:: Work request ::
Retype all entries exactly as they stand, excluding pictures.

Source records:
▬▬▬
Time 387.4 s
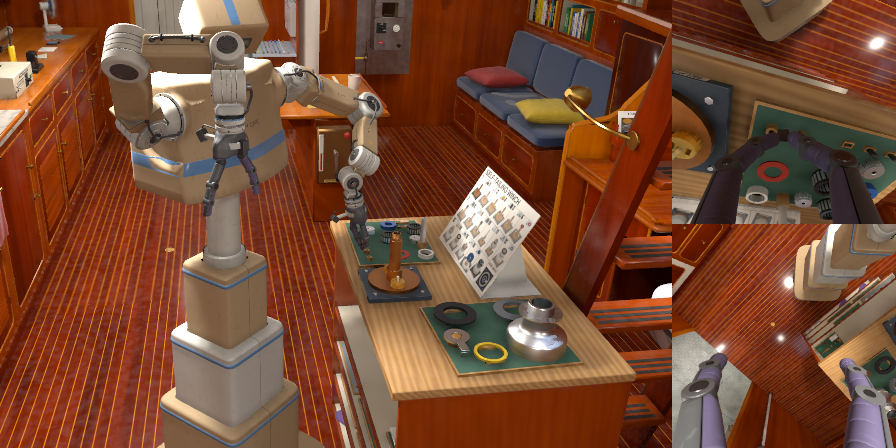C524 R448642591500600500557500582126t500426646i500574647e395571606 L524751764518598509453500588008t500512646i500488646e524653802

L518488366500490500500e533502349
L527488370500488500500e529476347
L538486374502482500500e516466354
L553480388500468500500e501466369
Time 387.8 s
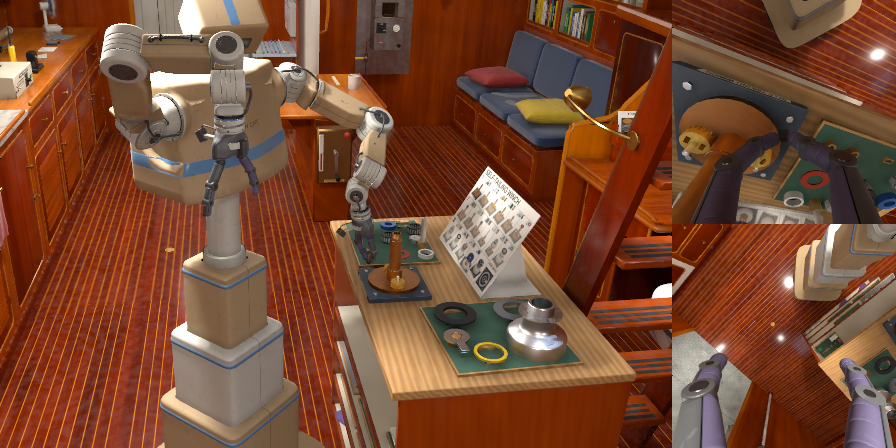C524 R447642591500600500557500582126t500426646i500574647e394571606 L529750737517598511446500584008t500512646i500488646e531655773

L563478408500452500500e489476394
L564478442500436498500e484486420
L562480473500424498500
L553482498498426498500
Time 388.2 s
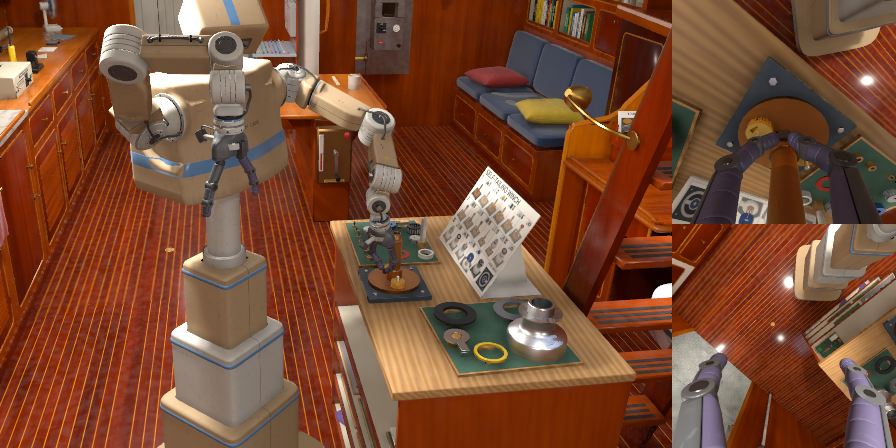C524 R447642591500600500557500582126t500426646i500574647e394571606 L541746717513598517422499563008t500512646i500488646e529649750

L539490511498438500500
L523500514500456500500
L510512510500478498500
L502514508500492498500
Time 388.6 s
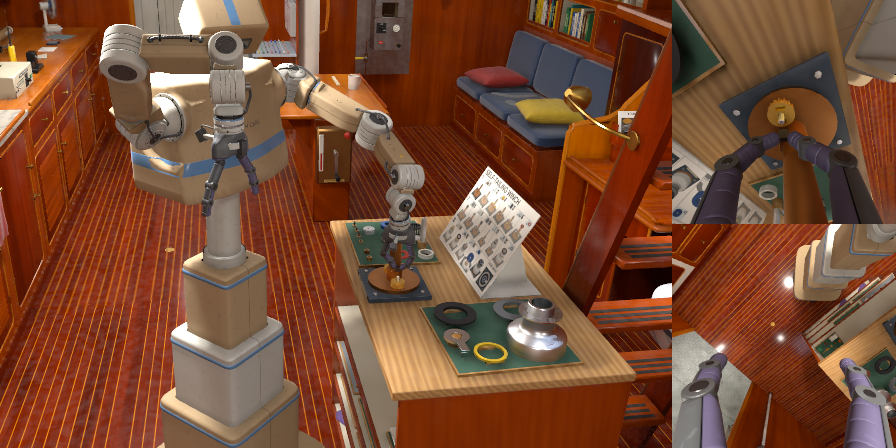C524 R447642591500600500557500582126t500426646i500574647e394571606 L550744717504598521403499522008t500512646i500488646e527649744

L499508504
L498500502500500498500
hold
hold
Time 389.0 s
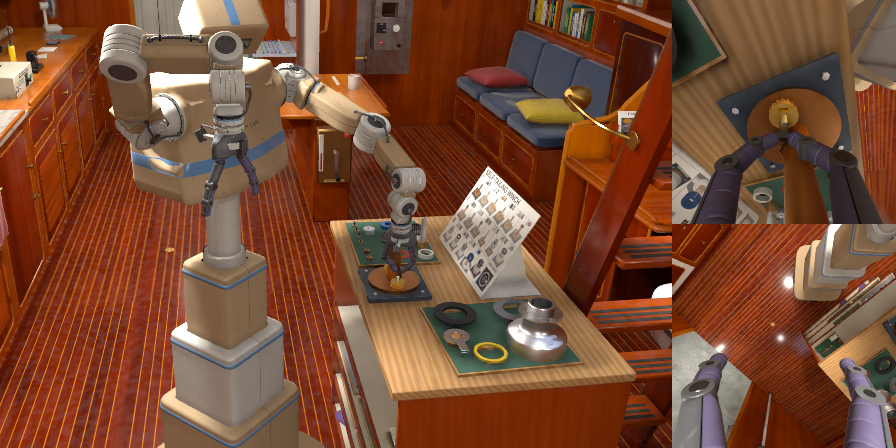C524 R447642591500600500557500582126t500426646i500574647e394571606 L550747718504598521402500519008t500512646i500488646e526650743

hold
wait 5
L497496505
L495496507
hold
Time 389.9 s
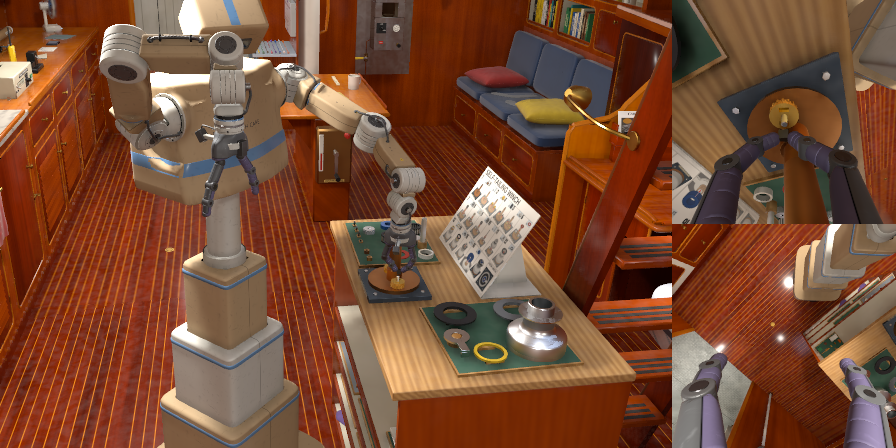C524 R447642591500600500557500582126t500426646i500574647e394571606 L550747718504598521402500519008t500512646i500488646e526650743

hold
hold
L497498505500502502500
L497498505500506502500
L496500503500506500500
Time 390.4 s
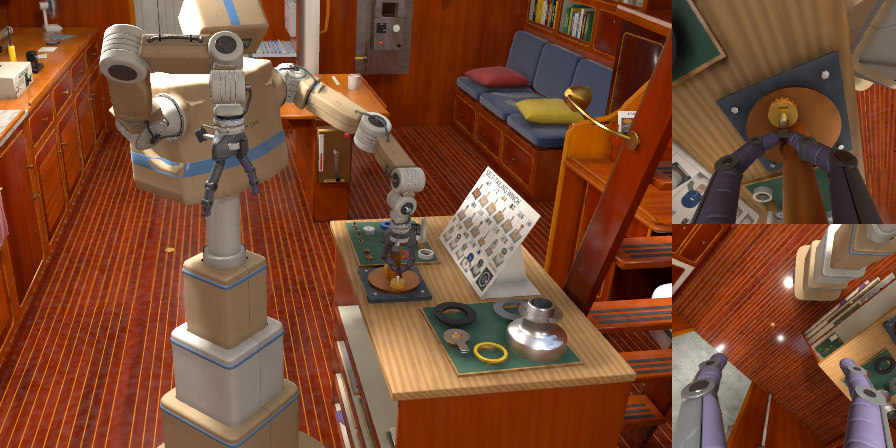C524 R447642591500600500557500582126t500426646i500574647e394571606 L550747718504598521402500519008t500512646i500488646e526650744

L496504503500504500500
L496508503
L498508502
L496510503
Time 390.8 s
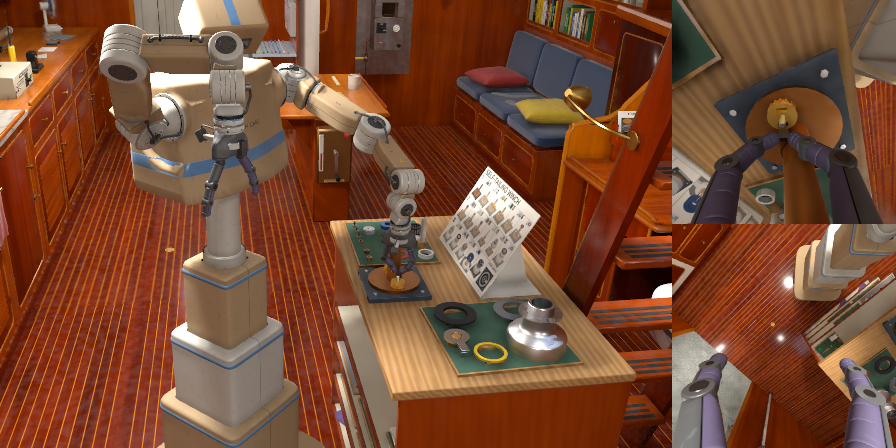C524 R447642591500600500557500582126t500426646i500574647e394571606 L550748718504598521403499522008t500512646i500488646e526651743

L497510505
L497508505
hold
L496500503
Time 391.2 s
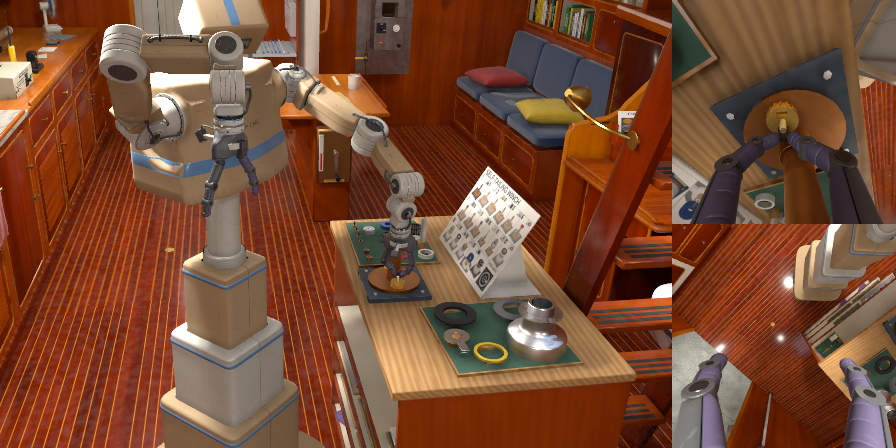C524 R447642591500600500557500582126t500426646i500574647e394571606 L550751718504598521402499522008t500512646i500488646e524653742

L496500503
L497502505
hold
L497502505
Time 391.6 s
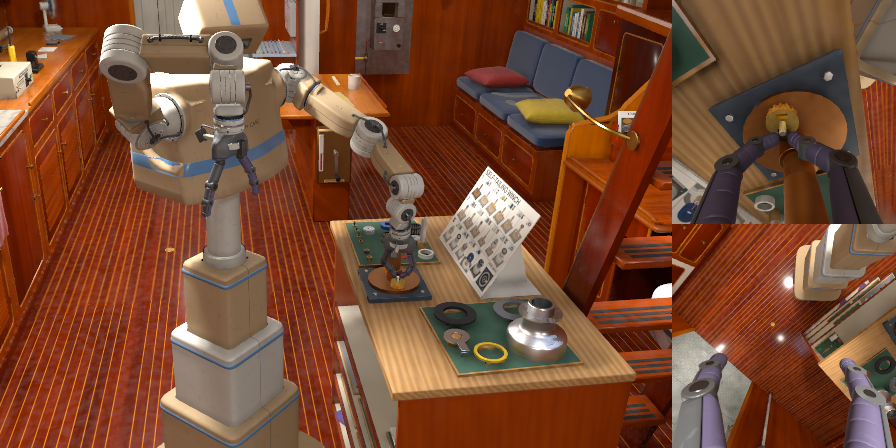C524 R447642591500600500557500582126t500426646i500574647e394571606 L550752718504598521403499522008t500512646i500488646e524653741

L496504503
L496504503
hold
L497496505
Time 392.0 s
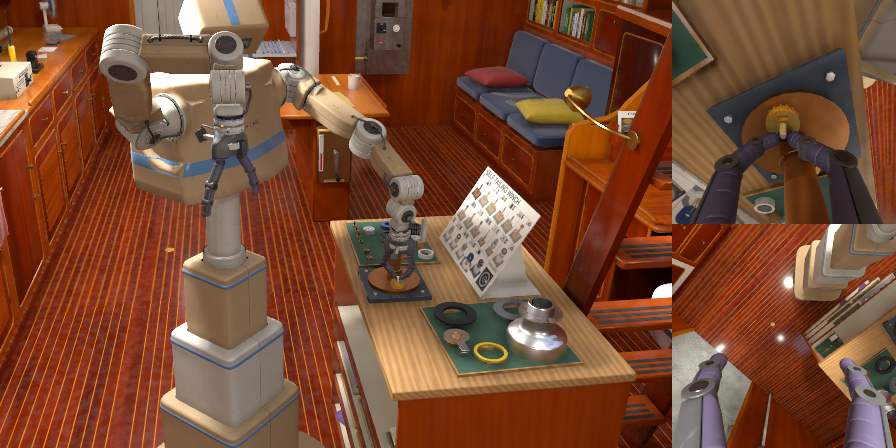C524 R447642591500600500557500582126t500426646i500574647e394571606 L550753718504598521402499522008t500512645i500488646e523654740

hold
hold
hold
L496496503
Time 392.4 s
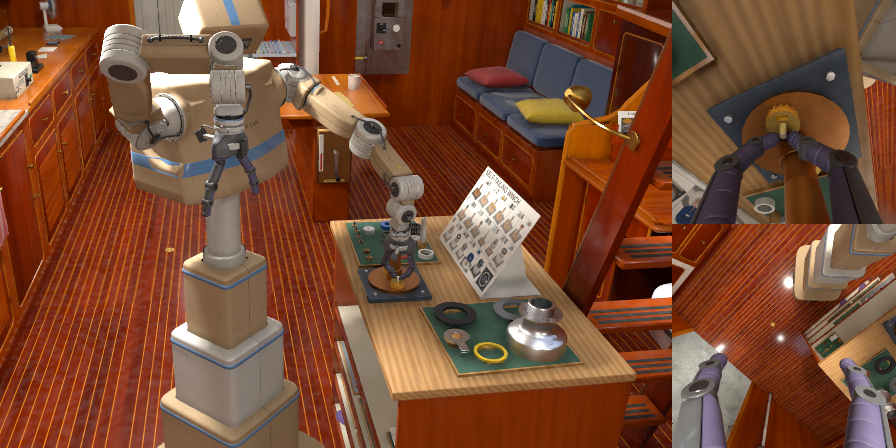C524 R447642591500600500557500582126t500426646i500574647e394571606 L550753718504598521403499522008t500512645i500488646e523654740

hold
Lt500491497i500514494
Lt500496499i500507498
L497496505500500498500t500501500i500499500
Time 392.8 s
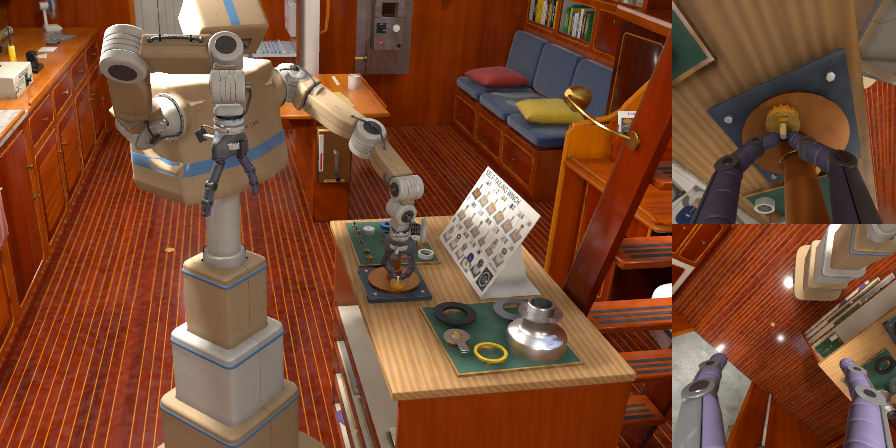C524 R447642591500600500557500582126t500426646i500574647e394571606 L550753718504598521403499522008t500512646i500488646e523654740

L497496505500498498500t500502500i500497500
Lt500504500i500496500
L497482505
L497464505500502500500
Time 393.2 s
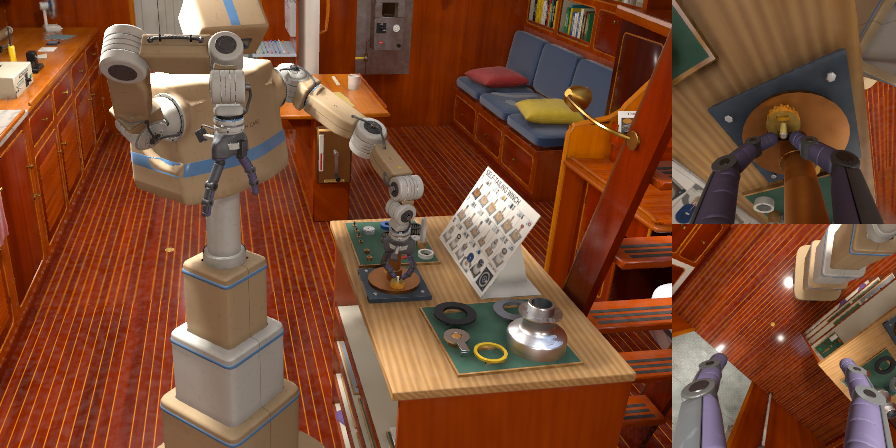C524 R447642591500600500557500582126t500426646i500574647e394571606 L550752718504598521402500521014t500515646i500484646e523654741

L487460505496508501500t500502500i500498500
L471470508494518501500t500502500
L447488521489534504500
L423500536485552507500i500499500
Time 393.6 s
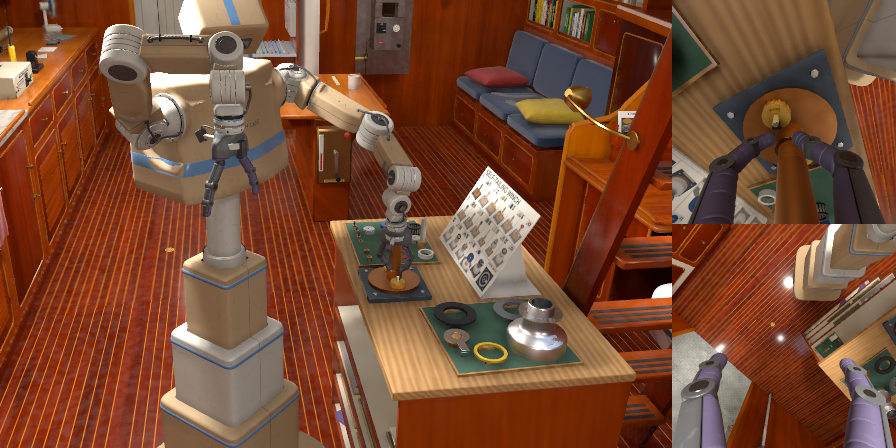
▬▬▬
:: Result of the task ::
Time 387.4 s
C524 R448642591500600500557500582126t500426646i500574647e395571606 L524751764518598509453500588008t500512646i500488646e524653802

L518488366500490500500e533502349
L527488370500488500500e529476347
L538486374502482500500e516466354
L553480388500468500500e501466369
Time 387.8 s
C524 R447642591500600500557500582126t500426646i500574647e394571606 L529750737517598511446500584008t500512646i500488646e531655773

L563478408500452500500e489476394
L564478442500436498500e484486420
L562480473500424498500
L553482498498426498500
Time 388.2 s
C524 R447642591500600500557500582126t500426646i500574647e394571606 L541746717513598517422499563008t500512646i500488646e529649750

L539490511498438500500
L523500514500456500500
L510512510500478498500
L502514508500492498500
Time 388.6 s
C524 R447642591500600500557500582126t500426646i500574647e394571606 L550744717504598521403499522008t500512646i500488646e527649744

L499508504
L498500502500500498500
hold
hold
Time 389.0 s
C524 R447642591500600500557500582126t500426646i500574647e394571606 L550747718504598521402500519008t500512646i500488646e526650743

hold
wait 5
L497496505
L495496507
hold
Time 389.9 s
C524 R447642591500600500557500582126t500426646i500574647e394571606 L550747718504598521402500519008t500512646i500488646e526650743

hold
hold
L497498505500502502500
L497498505500506502500
L496500503500506500500
Time 390.4 s
C524 R447642591500600500557500582126t500426646i500574647e394571606 L550747718504598521402500519008t500512646i500488646e526650744

L496504503500504500500
L496508503
L498508502
L496510503
Time 390.8 s
C524 R447642591500600500557500582126t500426646i500574647e394571606 L550748718504598521403499522008t500512646i500488646e526651743

L497510505
L497508505
hold
L496500503
Time 391.2 s
C524 R447642591500600500557500582126t500426646i500574647e394571606 L550751718504598521402499522008t500512646i500488646e524653742

L496500503
L497502505
hold
L497502505
Time 391.6 s
C524 R447642591500600500557500582126t500426646i500574647e394571606 L550752718504598521403499522008t500512646i500488646e524653741

L496504503
L496504503
hold
L497496505
Time 392.0 s
C524 R447642591500600500557500582126t500426646i500574647e394571606 L550753718504598521402499522008t500512645i500488646e523654740

hold
hold
hold
L496496503
Time 392.4 s
C524 R447642591500600500557500582126t500426646i500574647e394571606 L550753718504598521403499522008t500512645i500488646e523654740

hold
Lt500491497i500514494
Lt500496499i500507498
L497496505500500498500t500501500i500499500
Time 392.8 s
C524 R447642591500600500557500582126t500426646i500574647e394571606 L550753718504598521403499522008t500512646i500488646e523654740

L497496505500498498500t500502500i500497500
Lt500504500i500496500
L497482505
L497464505500502500500
Time 393.2 s
C524 R447642591500600500557500582126t500426646i500574647e394571606 L550752718504598521402500521014t500515646i500484646e523654741

L487460505496508501500t500502500i500498500
L471470508494518501500t500502500
L447488521489534504500
L423500536485552507500i500499500
Time 393.6 s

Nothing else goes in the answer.